2016-10-25 Statusmeeting

Agenda for the joint BNF, ONB, SB, KB and BNE NetarchiveSuite tele-conference 2016-10-25, 13:00-14:00.

Practical information

Participants

  • BNF: Lam, Annick, Sara
  • ONB: Michaela, Andreas
  • KB/DK: Søren, Stephen, Tue
  • SB: Sabine, Colin, Niels
  • BNE: Mar
  • KB/Sweden: -

NAS 5.2 Release Update

https://kb-dk.atlassian.net/secure/RapidBoard.jspa?rapidView=8

What is the status of 5.2?

Latest features and issues.

Release tests.

NAS workshop in Vienna

Postponed. Please see http://doodle.com/poll/mvgm5w2v3bk6dsc7

Wiki page and inventory of topics to be discussed: 2017 NAS workshop (add details and new topics before November 29)
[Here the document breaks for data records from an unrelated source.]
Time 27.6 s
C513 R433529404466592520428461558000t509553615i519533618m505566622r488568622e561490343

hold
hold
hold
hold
Status of the production sites

Netarkivet

We have finished our “little” broad crawl:

Name

Start time

Stop time

Bytes

Documentes

2016-3-100MB

13.09.2016

30.09.2016

11.654.316.537.483

252.238.201

We have nearly finished the reorganization of our selective crawls according to the new strategy:

  • Daily crawls of all national news sites
  • Daily crawls of all regional news sites
  • Weekly crawls of all local news sites
  • Monthly crawls of political parties’ sites
  • Trimonthly crawls of ministries’ and administrative bodies’ sites
  • “Streamlining” of Twitter crawls
  • Analyze of depth and frequency for a crawl of organizations and associations

We renewed our account at Archive-IT, it is supposed to be used for Facebook crawls

NAS 5.2 is released for developers test. Test for curators is planned for the end of October. 

We are upgrading the citrix installation, which gives access to wayback.
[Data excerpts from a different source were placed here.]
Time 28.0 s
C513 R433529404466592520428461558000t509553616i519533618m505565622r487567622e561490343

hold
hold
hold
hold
We have testet  Ilya Kraemers W/ARC player for displaying https pages: it works fine, but there are some security issues to be fixed.

BnF

  • Start of our 2017 broad crawl on October 10th (4,4 million domains, 3500 URLs per domain, 40 crawlers working with 10 threads each during the day and 30 threads during the night because of bandwidth constraints). We expect to harvest 80 TB of data.
  •  We redesigned our Wayback and will give access to our full text indexed 1996-2000 collection with Shine in November.

ONB

  • The crawl about our presidential elections still running
  • Currently we are compressing all metadata arc Files by using the jwat tools. We're trying to gain between 1 and 2 TB extra diskspace with this task.

BNE

  • Our General Elections crawl is still running. We hope we can close it by the end of the week, in case the Prime Minister is voted by the Parliament. For this last week, the crawl is running daily, with collaboration of regional web curators that have been adding, reviewing and doing quality assurance of the collection of seeds.
  • Our main tasks by now are related to the working meeting we are preparing with the regional web curators, here at the Library, on November 7th.
    • We have scheduled a short workshop for BCWeb, that web curators are using in a preproduction environment so far. But they are already building their own web collections using CWeb.
    • We are working also in a safe access to our web collections (and the non-print legal deposit in general) using Remote Desktop, for the Regional Libraries to remotely access to the non-print legal deposit, including web archive and deposited publications.
  • Elena is not working with us anymore. She moved to the European Commission in Luxemburg. 

KB/Sweden

 

Next meetings

  • November 29
  • January 3, 2017

Any other business?